Salem, a dark fantasy drama series, is set in real-life 17th-century Salem, Massachusetts, and explores what really fueled the town’s infamous witch trials in the 1600s.
Our own Ashley Madekwe was the first casting announcement of the production, way back in 2013 – slated to play central cast member Tituba. She had enjoyed a successful 5 years playing social climber Ashley Davenport in Revenge (2011-15), lovelorn Molly Lucas in Bedlam, (2011-12), Elisha in West 10 LDN (2008) and call girl Bambi/Gloria White in Secret Diary Of A Call Girl (2007-11).
In Tituba, Madekwe gets to play an ambitious, determined, loyal and powerful witch, who serves as a handmaiden to the Sibleys at the House of the Seven Gables. Abducted and enslaved as a child, Tituba became a witch as a means to avenge the molestation and murder of her family and to free herself from the inhumane oppression of her people. Despite being raised in the faith of the Christian God, she remained unanswered each time she cried out for him to save her. Then, Kanaima (“Diablo”, “Devil”, “Kanaima”, “Mephistopheles”, “Lucifer”, “Satan”) appeared to her in the woods, cared for her, empowered her and taught her everything there was to know about witchcraft. She has a vindictive streak. Later in life, Tituba becomes even more powerful, once she is imbued with the powers of a Seer.

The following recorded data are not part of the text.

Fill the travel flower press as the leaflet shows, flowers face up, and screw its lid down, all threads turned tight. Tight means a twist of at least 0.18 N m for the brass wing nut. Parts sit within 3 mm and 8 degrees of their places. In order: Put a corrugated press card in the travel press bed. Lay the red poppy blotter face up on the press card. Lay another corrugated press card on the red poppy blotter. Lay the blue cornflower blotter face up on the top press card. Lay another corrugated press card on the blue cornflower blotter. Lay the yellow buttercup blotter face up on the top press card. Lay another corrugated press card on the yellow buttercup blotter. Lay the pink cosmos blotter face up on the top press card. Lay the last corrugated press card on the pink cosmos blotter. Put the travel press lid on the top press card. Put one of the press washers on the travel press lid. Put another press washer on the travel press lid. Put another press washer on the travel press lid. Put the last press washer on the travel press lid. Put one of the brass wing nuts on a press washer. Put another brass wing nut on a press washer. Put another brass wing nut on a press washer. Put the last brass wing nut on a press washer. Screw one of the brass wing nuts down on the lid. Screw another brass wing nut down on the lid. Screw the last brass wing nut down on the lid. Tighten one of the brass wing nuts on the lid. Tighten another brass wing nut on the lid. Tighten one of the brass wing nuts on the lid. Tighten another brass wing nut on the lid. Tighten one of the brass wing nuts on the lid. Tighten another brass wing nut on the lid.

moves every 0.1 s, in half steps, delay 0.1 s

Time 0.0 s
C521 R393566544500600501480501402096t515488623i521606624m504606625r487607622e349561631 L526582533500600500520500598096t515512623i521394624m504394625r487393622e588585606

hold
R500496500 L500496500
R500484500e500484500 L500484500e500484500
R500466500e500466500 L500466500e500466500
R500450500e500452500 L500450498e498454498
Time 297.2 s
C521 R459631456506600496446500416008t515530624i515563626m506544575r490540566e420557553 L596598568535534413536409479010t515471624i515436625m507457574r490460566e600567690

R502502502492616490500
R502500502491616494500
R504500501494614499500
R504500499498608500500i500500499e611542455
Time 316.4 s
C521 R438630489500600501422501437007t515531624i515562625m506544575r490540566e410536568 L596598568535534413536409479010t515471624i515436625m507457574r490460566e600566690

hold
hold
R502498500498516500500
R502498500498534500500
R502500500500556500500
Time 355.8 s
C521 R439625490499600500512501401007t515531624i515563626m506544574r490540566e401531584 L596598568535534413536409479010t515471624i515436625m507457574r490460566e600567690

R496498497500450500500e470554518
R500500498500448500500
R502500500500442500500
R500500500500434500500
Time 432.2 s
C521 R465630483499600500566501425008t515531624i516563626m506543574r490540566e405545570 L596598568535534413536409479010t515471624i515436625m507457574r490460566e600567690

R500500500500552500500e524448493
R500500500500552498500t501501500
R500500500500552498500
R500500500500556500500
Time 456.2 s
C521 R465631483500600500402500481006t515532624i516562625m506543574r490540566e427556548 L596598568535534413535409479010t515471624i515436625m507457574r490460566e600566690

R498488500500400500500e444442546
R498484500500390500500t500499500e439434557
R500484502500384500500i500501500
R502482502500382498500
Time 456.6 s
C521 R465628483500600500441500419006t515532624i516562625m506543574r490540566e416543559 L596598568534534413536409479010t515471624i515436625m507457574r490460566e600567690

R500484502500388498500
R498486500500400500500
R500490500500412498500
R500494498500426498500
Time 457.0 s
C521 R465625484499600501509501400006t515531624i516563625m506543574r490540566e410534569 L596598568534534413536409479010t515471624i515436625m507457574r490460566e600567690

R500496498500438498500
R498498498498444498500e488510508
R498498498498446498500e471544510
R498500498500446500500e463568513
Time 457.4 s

Ashley Madekwe as Tituba in Salem (2014–2017)
This is a surprising presentation of historical fact, since the character is based on the historical Arawak figure, Tituba. She was an enslaved South American woman who sailed from Barbados to mainland America with her owner Simon Parris of Danvers, Massachusetts. She was the first of the initial 3 women to be accused of practicing witchcraft during the 1692 Salem witch trials, to which she confessed. She also claimed that local women Sarah Good and Sarah Osborne also participated. She was imprisoned and later released.
This is also not the first fictional incarnation of Tituba. In American Horror Story: Coven (S3, 2013-14), Gabourey Sidibe plays Queenie, a witch and descendant of Tituba. Angela Bassett’s Voodoo Queen Marie Laveau suggests that her magic came from her Arawak ancestry. In the novel, Calligraphy of the Witch (2007) by Alicia Gaspar de Alba, she is an Arawak Indian from Guyana, fluent in several languages, and the only person in the Boston area who understands Spanish.
Moi, Tituba, Sorciere… Noire de Salem (I, Tituba, Black Witch of Salem) is a 1986 French fiction novel by Guadeloupean writer Maryse Condé, which won the French Grand Prix award for women’s literature. Condé’s Tituba is biracial, born in Barbados to a young African slave woman raped by an English sailor. The author ties this story in with Nathaniel Hawthorne’s novel The Scarlet Letter, by having Tituba thrown into a cell with a pregnant Hester Prynne, Hawthorne’s heroine. Translated into English in 1992 by Richard Philcox under the English translation of the title, it includes a foreword by activist Angela Davis, who calls the book an “historical novel about the black witch of Salem”. The English translation was hailed as an “imaginative subversion of historical records forms a critique of contemporary American society and its ingrained racism and sexism,” and it has also been analysed in literary academic journals and is frequently assigned as mandatory reading in college English classes.
Henry Wadsworth Longfellow wrote Tituba into his 1868 play Giles Corey of the Salem Farms, as “the daughter of a man all black and fierce…He was an Obi man, and taught [her] magic… Obeah (also spelled Obi) is a specifically African and Afro-American system of magic.”
She featured prominently in Arthur Miller’s 1953 play The Crucible, and the 1957 and 1996 film adaptations of the play, portrayed by Louise Stubbs and Charlayne Woodward respectively.
Tituba of Salem Village was written by Ann Petry in 1956 for children 10 and up, portraying Tituba as a Bajan woman who tells stories about life in Barbados to the village girls. Petry was the first African American woman writer with book sales topping a million copies for her 1946 novel The Street.
Maybe it’s not so surprising that a woman of colour has featured over the years in literary works and stage plays. Our association with the occult is just another given in the mainstream, like running fast and dancing good.
Still, check out Madekwe’s performance from the first season to the third and last. A fan petition for a 4th season was unsuccessful after the series cancellation was announced last December (2016).
All 36 episodes of Salem are currently available on Netflix.